The truth will set you free
It’s hard to remember how we lived in the days before the internet. Before 9/11. Before every piece of information we wanted was made available in our back pocket. As an unfortunate consequence of this, nowadays the importance of newspaper publications (actually print media in general) has diminished. Then comes a film like Spotlight, which serves as visual text as to why this trend should no longer continue. Good, deep journalism still has a place in the modern age and is fighting for relevancy in the frenzied media cycle.
Spotlight tells the true story of the eponymous “spotlight” investigative team from the Boston Globe, who in the early 2000s, uncovered a history of child sex abuse scandals within the Catholic Church in the greater Massachusetts area, and subsequent patterns to cover them up. Spurred on by the arrival of their new editor (Liev Schreiber), the spotlight team takes on a case that’s scope is larger than they originally thought. Eventually questions are asked, court documents are unsealed, and victims are interviewed. Spotlight is not a flashy film by any means. It wastes no time with side plots, emotional tangents, romantic conquests or the like. Director Thomas McCarthy has fashioned a taut, good ol’ journalism piece – on par with the likes of All the President’s Men and The Insider.
This economy of narrative makes for fascinating viewing. Little is invested in the world outside of the investigation so it’s easy to hyper-focus on the details and nuances of the case. Aiding this swift storytelling choice are the top-notch performances on screen. The principal cast all showed up to play, so to speak, and even the supporting cast is peppered with gems from Stanley Tucci and Billy Crudup. This ensemble is formidable and undeniable. Michael Keaton (coming off of his resurgence from last year’s Birdman) continues his winning streak and Mark Ruffalo looks like he’s not even trying – and I mean that in the highest regard. There’s something so natural and effortless in his portrayal of real people that he exudes warmth. Even Rachel McAdams is strong here, displaying true compassion and tenderness when interviewing her subjects. She hasn’t been this good since 2014’s A Most Wanted Man.

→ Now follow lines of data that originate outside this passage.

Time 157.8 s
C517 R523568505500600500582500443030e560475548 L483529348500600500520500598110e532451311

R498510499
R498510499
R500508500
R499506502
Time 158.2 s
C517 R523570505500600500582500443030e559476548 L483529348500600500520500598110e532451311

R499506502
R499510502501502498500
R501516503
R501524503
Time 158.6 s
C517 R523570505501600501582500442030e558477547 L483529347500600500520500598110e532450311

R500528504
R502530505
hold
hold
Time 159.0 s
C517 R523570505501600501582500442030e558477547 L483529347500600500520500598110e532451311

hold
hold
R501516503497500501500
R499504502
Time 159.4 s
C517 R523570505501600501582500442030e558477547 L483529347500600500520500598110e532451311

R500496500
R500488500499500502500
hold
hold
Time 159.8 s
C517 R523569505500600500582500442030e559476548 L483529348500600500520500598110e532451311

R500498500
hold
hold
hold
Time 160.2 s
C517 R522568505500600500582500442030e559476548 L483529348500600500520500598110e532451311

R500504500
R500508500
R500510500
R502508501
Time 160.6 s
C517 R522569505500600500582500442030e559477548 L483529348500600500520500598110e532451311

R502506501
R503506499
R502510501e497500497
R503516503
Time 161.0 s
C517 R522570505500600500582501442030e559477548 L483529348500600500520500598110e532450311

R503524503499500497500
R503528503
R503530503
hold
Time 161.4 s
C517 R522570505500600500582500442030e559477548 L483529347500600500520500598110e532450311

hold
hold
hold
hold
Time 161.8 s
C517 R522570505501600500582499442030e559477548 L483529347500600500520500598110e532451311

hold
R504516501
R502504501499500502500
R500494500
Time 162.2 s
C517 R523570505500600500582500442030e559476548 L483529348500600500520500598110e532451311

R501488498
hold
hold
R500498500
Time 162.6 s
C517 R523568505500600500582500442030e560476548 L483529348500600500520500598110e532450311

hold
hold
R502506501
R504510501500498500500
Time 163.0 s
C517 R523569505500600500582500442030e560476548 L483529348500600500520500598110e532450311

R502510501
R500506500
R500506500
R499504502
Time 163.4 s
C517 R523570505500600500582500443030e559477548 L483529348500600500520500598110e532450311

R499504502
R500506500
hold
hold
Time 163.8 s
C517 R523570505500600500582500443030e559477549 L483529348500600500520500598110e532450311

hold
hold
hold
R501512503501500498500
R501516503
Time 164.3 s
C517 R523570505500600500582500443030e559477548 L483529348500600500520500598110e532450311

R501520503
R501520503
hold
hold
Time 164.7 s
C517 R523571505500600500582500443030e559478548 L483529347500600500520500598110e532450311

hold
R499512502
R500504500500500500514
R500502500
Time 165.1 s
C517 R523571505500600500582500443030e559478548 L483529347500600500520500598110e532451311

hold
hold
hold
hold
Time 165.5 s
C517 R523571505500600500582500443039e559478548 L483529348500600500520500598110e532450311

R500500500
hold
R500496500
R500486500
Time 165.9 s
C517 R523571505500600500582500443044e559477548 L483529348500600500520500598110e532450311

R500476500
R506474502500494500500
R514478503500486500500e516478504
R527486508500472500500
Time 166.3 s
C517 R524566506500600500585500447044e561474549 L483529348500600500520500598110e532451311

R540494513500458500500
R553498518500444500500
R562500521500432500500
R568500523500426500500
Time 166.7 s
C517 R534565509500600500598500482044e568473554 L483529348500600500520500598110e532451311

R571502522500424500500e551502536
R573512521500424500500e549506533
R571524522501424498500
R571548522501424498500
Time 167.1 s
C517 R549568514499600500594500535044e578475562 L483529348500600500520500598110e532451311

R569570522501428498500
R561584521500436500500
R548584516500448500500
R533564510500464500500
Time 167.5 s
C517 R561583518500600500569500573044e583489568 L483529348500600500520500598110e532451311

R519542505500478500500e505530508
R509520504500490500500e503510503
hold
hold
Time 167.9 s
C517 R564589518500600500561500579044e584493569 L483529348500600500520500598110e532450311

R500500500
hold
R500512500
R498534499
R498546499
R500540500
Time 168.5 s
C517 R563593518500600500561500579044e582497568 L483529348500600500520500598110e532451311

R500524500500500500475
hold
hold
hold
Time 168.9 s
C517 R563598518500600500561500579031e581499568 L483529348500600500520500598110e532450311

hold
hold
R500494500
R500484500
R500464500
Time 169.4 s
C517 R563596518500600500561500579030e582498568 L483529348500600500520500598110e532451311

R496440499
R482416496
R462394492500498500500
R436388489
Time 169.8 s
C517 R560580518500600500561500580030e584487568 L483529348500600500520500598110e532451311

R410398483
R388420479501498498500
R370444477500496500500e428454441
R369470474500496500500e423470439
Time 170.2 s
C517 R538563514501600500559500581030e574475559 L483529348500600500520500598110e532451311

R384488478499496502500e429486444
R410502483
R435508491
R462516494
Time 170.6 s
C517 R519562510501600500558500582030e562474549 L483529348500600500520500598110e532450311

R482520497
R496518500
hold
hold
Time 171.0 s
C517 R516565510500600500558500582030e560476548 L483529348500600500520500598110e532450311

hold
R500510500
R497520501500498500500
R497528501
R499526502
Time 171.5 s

As with any uncovering of a tragic story, there are no real winners and losers…only survivors. Spotlight is wholly reverent to this fact, and doesn’t aim to demonize those involved or take down the Church as an institution. In fact, the leaders of the Catholic Church have responded favorably to the film and praised its commitment to the truth. What Spotlight ultimately sets out to do is remind us of the tremendous impact a group of dedicated journalists can have on the world and how no truth should remain hidden.